说罢,修士轻蔑一笑,左手挥出一道淡金屏障,「铛铛铛」挡住少年的软剑。同时右手并指如剑,点向侠士宝剑,磅礴法力当即顺著剑身涌入侠士体内。
侠士气血翻涌,猛地喷出血来,连退数步,握剑的手微微颤抖。
他惊骇不已,这修士的修为远超预期,仅凭肉身便压制了他的剑气。
「这点能耐也敢多管闲事?看来,你们两个真的死的不冤!」
他们必然是当世人,也就是修行连一年都没有。
能和自己这个杂家三代弟子打成这样,已经足以说明他们的天资惊人。
但在惊人又如何呢?
这个世上永远都不缺天才,只缺能活下去的天才!
修士冷哼,腰间玉拂尘飞出,拂尘丝化作银色丝网罩向二人,师徒二人看不出门道,只觉得那丝线让他们不适至极,想来被其缠上,怕是后患无穷。
侠士强撑伤势挥剑抵挡,剑刃砍在丝网上毫无作用,反而被丝线缠住宝剑拽得踉跄几步。
少年急忙扶住他,跟著递剑防御。
可在那人面前,哪怕二人联手也还是不堪一击。
眼看二人就要被缠住,侠士正欲推开徒弟上前拚命,一道灰影突然从身后窜出。
灰影速度极快,瞬间冲到二人身前,一爪便是拍碎了那操控丝线的玉拂尘。
如此突兀一幕,惊的那修士定睛一看,瞧见竟是一只身形矫健的藏狐,皮毛油光,琥珀色双眼盯著他。但最关键的是,他看不出对方的法力深浅?!
所以,修为比自己高?
「你是何人?我乃一」
修士刚要自报家门,便被藏狐厉声打断。
「杂家出身的狗东西,也配在你姑奶奶面前叫嚣?叫你师傅滚出来,姑奶奶不屑以大欺小!」这话骂得又狠又毒,直让修士脸色涨得通红,羞怒交加。

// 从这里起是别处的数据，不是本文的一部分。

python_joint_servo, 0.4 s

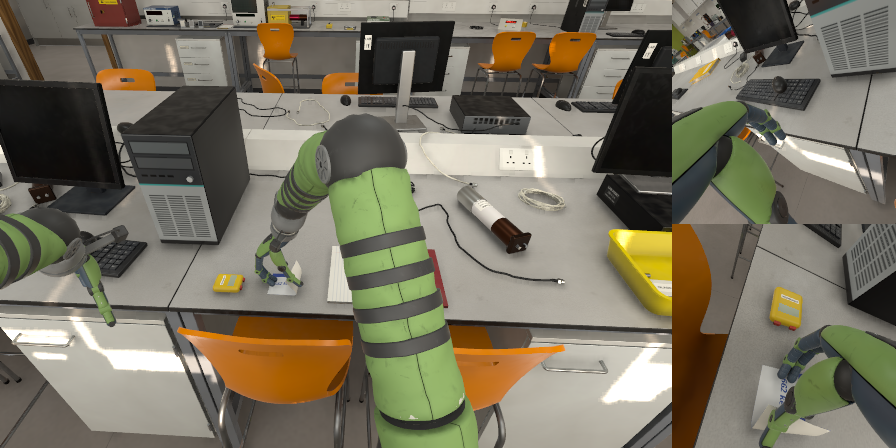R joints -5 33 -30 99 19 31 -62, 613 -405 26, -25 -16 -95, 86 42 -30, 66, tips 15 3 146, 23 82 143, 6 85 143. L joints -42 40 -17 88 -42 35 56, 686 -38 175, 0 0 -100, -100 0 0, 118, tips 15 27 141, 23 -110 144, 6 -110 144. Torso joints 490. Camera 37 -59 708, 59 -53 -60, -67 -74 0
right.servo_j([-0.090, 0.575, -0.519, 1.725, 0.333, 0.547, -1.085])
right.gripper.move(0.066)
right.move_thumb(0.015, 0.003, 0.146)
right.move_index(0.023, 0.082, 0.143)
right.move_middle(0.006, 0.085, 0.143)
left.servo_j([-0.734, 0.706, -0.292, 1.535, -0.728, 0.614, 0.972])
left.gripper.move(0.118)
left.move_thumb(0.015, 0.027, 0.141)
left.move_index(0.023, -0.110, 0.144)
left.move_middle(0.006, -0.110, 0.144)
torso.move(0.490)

「我可是杂家三代弟子!你看不起我,难道还敢小觑我杂家一脉?」
藏狐早已因他险些打死自己的情郎没了半分仙子仪态,师徒二人瞧不出他的拂尘到底多歹毒,她还看不出吗?
那玩意看著是道家清流之物,实际上是五毒俱全,伤到就是百般折磨。
故而,她闻言只嗤笑一声:
「骗骗旁人也就罢了,杂家三代弟子听著是挺唬人,可你杂家是「一代祖,二代贵,三代杂』,你当我不知道?不过是徒有其表罢了!」
要知道,杂家的含金量只在三代以前,往后便大不如前。
当年杂家祖师在三代弟子时,勒令广招门徒扩充门庭。
故而其他九流的三代弟子,要么能与她姥姥平辈论交,要么是昔年攻天之战的功臣。
可杂家的三代弟子,不过是徒有虚名的笑话!
被戳破底细的修士愈发羞恼,咬牙切齿道:
「你当真以为我怕了你不成?」
话音未落,修士一拍储物袋,青铜盾、追魂针、雷火珠等等各色法宝齐齐打出。
「今日便让你知道知道杂家弟子的厉害!」
他双目赤红,催动灵力,各色法宝化作流光惊雷砸向藏狐。
师徒二人惊出冷汗,藏狐却满脸轻蔑。